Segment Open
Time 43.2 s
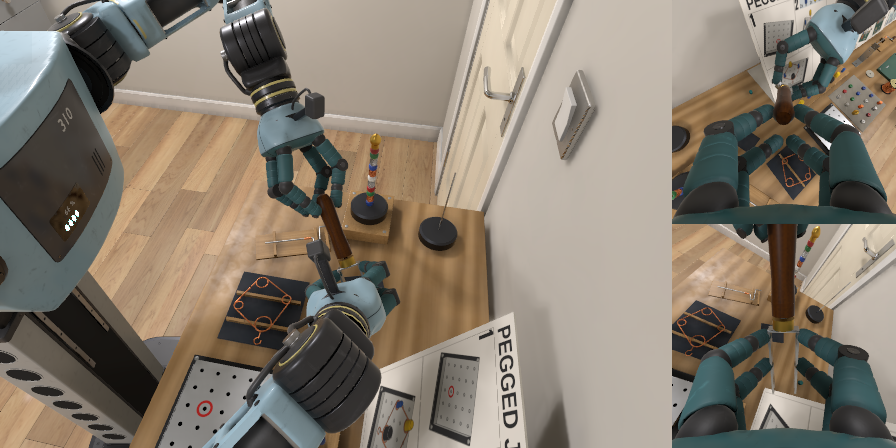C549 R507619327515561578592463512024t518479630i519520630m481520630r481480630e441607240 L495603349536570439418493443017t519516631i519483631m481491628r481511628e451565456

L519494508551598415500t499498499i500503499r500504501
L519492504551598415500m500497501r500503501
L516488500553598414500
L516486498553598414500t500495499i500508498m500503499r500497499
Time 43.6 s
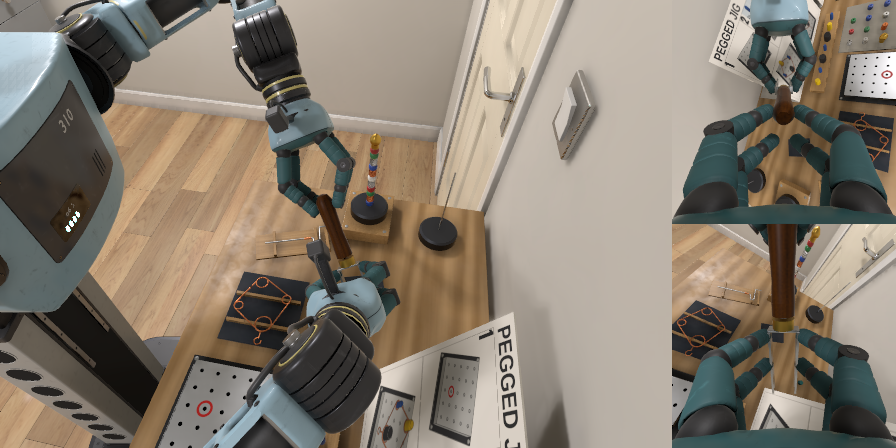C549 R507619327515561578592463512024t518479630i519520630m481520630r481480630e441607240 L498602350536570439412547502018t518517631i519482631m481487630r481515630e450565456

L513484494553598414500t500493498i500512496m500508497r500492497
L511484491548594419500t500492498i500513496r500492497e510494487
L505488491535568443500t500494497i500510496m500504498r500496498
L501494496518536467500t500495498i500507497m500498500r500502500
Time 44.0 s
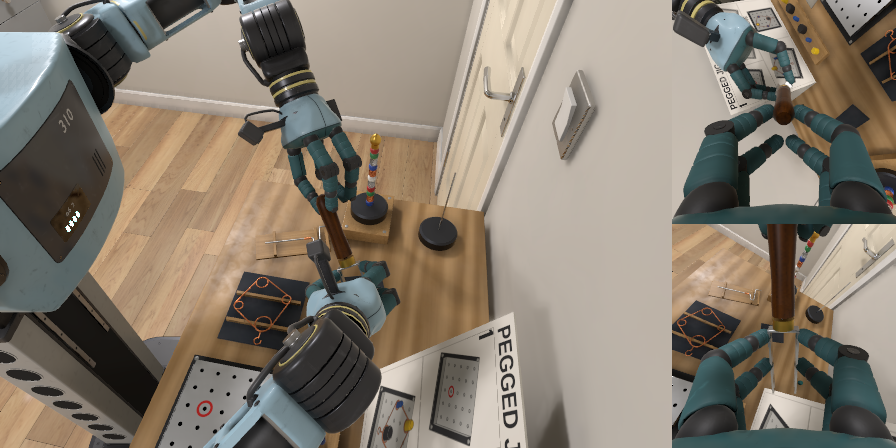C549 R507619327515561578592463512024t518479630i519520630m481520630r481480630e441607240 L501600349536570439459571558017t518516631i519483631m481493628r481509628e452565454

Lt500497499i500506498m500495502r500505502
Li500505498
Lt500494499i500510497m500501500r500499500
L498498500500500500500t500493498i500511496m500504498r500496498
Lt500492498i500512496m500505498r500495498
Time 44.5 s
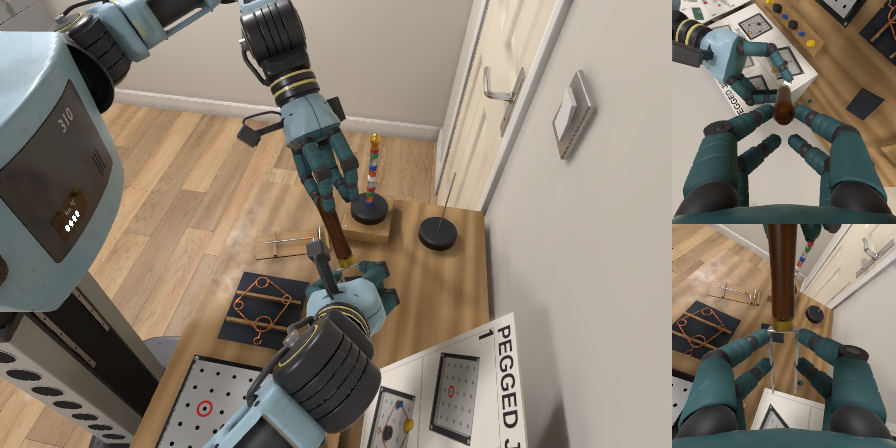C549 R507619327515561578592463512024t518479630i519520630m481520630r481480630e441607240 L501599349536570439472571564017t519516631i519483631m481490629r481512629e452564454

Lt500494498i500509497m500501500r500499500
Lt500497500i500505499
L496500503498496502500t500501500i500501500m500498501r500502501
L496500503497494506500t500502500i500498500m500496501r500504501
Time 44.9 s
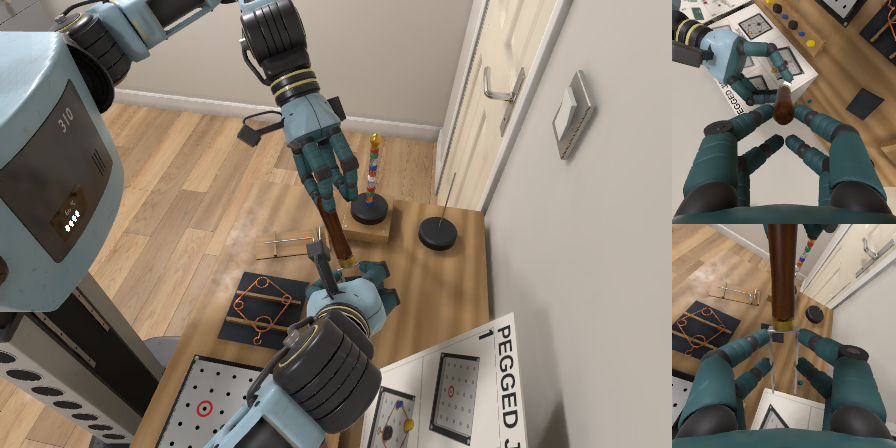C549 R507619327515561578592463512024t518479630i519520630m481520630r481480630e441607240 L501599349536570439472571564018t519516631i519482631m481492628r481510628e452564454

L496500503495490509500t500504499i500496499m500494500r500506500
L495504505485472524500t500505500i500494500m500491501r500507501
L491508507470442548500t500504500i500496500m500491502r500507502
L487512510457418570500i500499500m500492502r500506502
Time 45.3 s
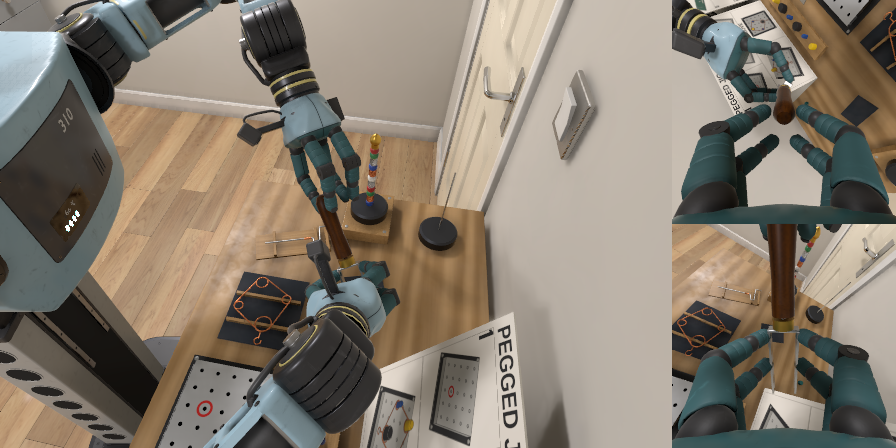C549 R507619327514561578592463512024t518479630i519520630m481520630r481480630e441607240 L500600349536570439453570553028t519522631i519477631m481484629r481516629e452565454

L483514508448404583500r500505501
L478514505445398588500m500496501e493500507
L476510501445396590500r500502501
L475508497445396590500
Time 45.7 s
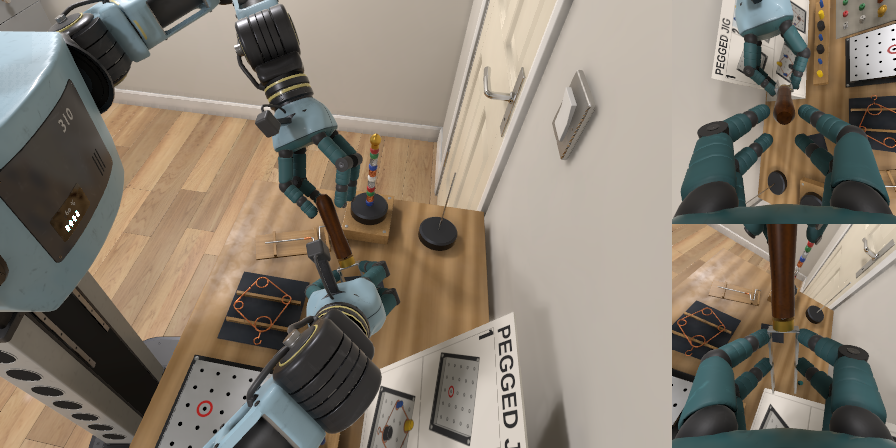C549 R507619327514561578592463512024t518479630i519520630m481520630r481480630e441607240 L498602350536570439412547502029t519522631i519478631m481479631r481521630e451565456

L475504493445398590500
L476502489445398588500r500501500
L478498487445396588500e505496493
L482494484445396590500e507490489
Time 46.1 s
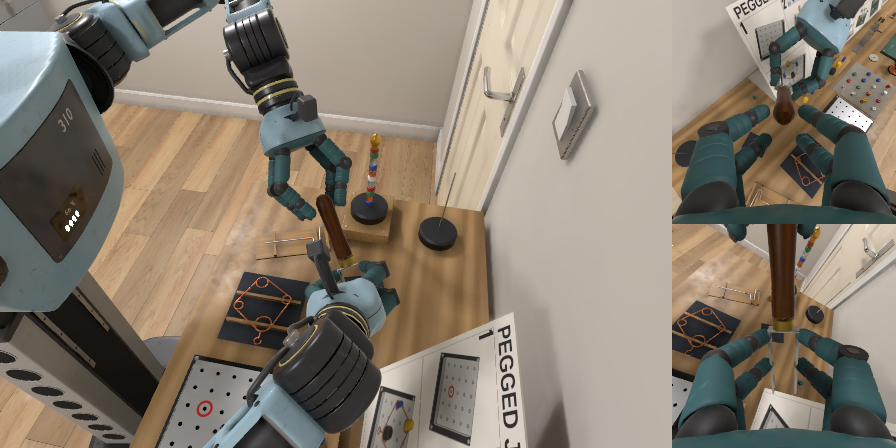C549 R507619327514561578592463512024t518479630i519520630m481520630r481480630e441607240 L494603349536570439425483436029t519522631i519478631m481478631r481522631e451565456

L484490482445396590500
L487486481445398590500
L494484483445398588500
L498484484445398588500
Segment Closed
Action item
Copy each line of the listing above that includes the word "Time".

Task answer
Time 43.2 s
Time 43.6 s
Time 44.0 s
Time 44.5 s
Time 44.9 s
Time 45.3 s
Time 45.7 s
Time 46.1 s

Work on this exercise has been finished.